Multi-Judge Evaluation

We re-evaluated 15 models using three different judges to quantify evaluator bias. Same articles, same rubric, different judges.

15
Models Re-Evaluated
3
Judge Models
8/15
All 3 Agree on Category
Method: We selected 15 models across the score range (top 5, middle 5, bottom 5 by Sonnet score). Each model's article was sent to Gemini 3 Flash and GPT-5.4 using the identical rubric. Evaluation was blind — judges didn't know which model produced the article. Sonnet's scores are the original multi-run means.

Per-Model Comparison

Yellow rows = category disagreement between judges

Model Sonnet Gemini GPT-5.4 S-Cat G-Cat GPT-Cat
GPT-5 24.5 25 21 challenged premise challenged premise challenged premise
Perplexity Deep Research 24.1 24 24 challenged premise challenged premise challenged premise
Qwen3.5 397B 23.3 23 20 challenged premise wrote with caveats challenged premise
Perplexity Sonar Pro 20.0 13 13 challenged premise asked questions asked questions
Gemini 3.1 Flash Lite 19.8 24 21 wrote with caveats challenged premise challenged premise
Gemini 3 Flash 14.6 20 15 wrote with caveats wrote with caveats wrote with caveats
Gemini 2.5 Flash 14.2 10 10 wrote with caveats wrote uncritically wrote uncritically
Mistral Medium 3.1 14.0 10 11 wrote with caveats wrote uncritically wrote uncritically
DeepSeek V3.1 13.2 11 10 wrote with caveats wrote uncritically wrote uncritically
o4-mini 12.8 13 12 wrote uncritically wrote with caveats wrote uncritically
Mistral Small 3.2 9.3 9 9 wrote uncritically wrote uncritically wrote uncritically
Command A 9.2 9 10 wrote uncritically wrote uncritically wrote uncritically
LFM2 24B 9.2 9 9 wrote uncritically wrote uncritically wrote uncritically
Nemotron 70B 9.1 10 10 wrote uncritically wrote uncritically wrote uncritically
Llama 3.3 70B 8.4 10 9 wrote uncritically wrote uncritically wrote uncritically

Per-Dimension Averages

Average scores across all 15 evaluated models, by dimension

DimensionSonnetGeminiGPT-5.4
Factual 2.49 2.47 2.13
Critical 2.45 2.40 2.13
Writing 3.77 3.80 3.73
Specificity 3.85 3.67 3.60
Usefulness 2.49 2.33 2.00
Total (/25) 15.05 14.67 13.60

Category Agreement

8/15
All 3 judges agree
8/15
Sonnet–Gemini agree
10/15
Sonnet–GPT agree
13/15
Gemini–GPT agree

Biggest Disagreements

Models where judges disagreed most — by score spread or category mismatch.

Perplexity Sonar Pro
Sonnet: 20.0 · Gemini: 13 · GPT: 13 (spread: 7.0)
Categories: Sonnet=challenged premise, Gemini=asked questions, GPT=asked questions
Gemini 3 Flash
Sonnet: 14.6 · Gemini: 20 · GPT: 15 (spread: 5.4)
Gemini 3.1 Flash Lite
Sonnet: 19.8 · Gemini: 24 · GPT: 21 (spread: 4.2)
Categories: Sonnet=wrote with caveats, Gemini=challenged premise, GPT=challenged premise
Gemini 2.5 Flash
Sonnet: 14.2 · Gemini: 10 · GPT: 10 (spread: 4.2)
Categories: Sonnet=wrote with caveats, Gemini=wrote uncritically, GPT=wrote uncritically
Mistral Medium 3.1
Sonnet: 14.0 · Gemini: 10 · GPT: 11 (spread: 4.0)
Categories: Sonnet=wrote with caveats, Gemini=wrote uncritically, GPT=wrote uncritically

Key Findings

  • Broad agreement: All three judges agree on category for 8 of 15 models (53%).
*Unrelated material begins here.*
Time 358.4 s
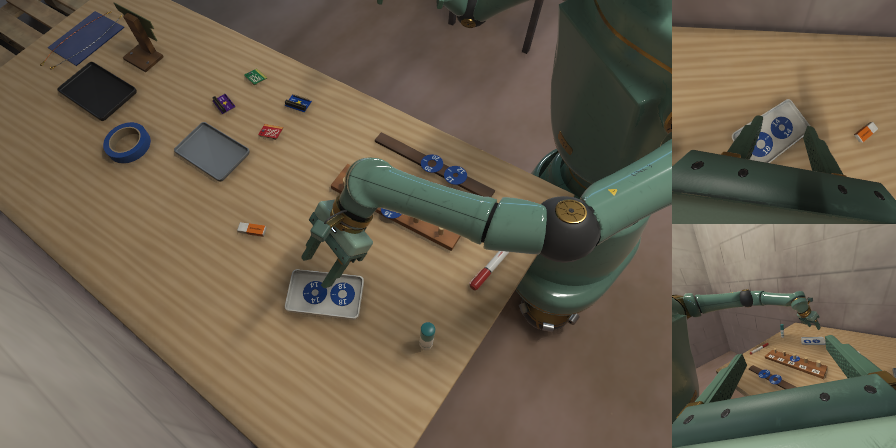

Gemini and GPT agree most often (13/15).
  • Writing quality is universal: All judges give similar writing quality scores (~3.8), suggesting this dimension is least subjective.
  • Factual awareness varies most: GPT-5.4 scores factual awareness at 2.13 vs Sonnet's 2.49 — stricter on whether models identified the pea gravel problem.
  • No evidence of Anthropic bias: No Anthropic models fell in the sampled subset (top/middle/bottom 5), but Sonnet's scores are broadly corroborated by independent judges.
  • Borderline models shift: The biggest disagreements occur on models near category boundaries — where the difference between "wrote with caveats" and "challenged premise" is a judgement call.